Cocaine addiction is characterized by an impaired ability to develop adaptive behaviors that can compete with cocaine seeking, implying a deficit in the ability to induce plasticity in cortico-accumbens circuitry crucial for regulating motivated behavior. We found that rats withdrawn from cocaine self-administration had a marked in vivo deficit in the ability to develop long-term potentiation (LTP) and long-term depression (LTD) in the nucleus accumbens core subregion after stimulation of the prefrontal cortex. N-acetylcysteine (NAC) treatment prevents relapse in animal models and craving in humans by activating cystine-glutamate exchange and thereby stimulating extrasynaptic metabotropic glutamate receptors (mGluR).

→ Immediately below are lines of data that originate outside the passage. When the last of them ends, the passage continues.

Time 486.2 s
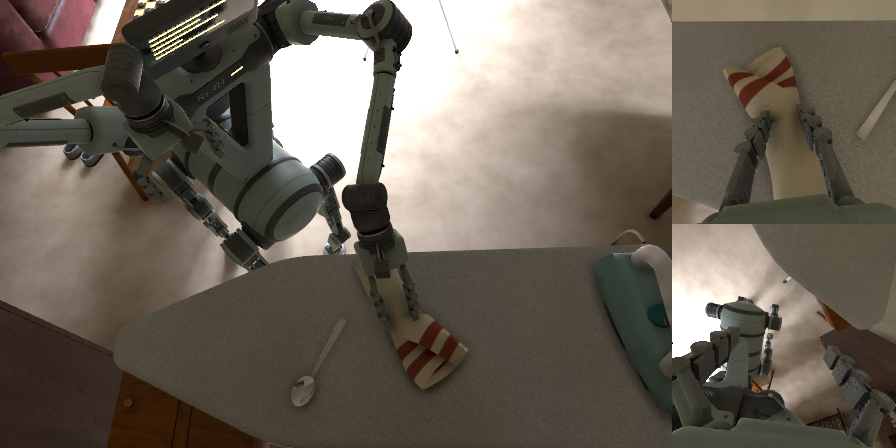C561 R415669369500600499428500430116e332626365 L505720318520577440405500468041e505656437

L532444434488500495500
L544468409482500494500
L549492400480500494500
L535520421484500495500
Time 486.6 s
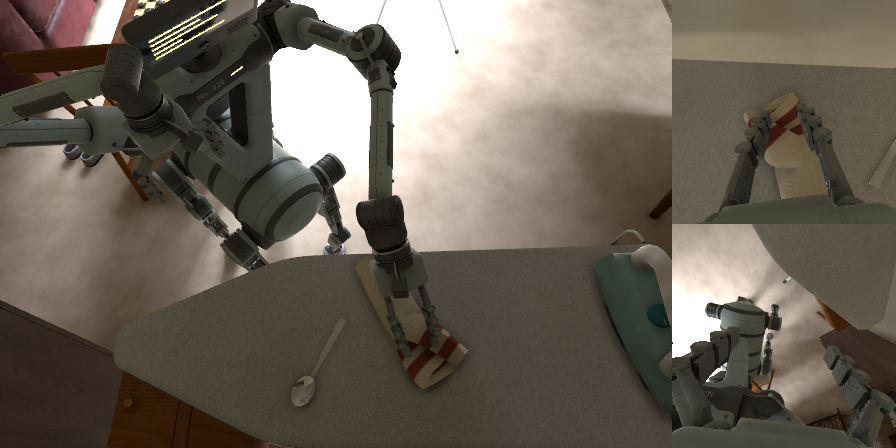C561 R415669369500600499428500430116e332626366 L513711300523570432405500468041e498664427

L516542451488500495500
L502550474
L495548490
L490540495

NAC treatment of rats restored the ability to induce LTP and LTD by indirectly stimulating mGluR2/3 and mGluR5, respectively. Our findings show that cocaine self-administration induces metaplasticity that inhibits further induction of synaptic plasticity, and this impairment can be reversed by NAC, a drug that also prevents relapse.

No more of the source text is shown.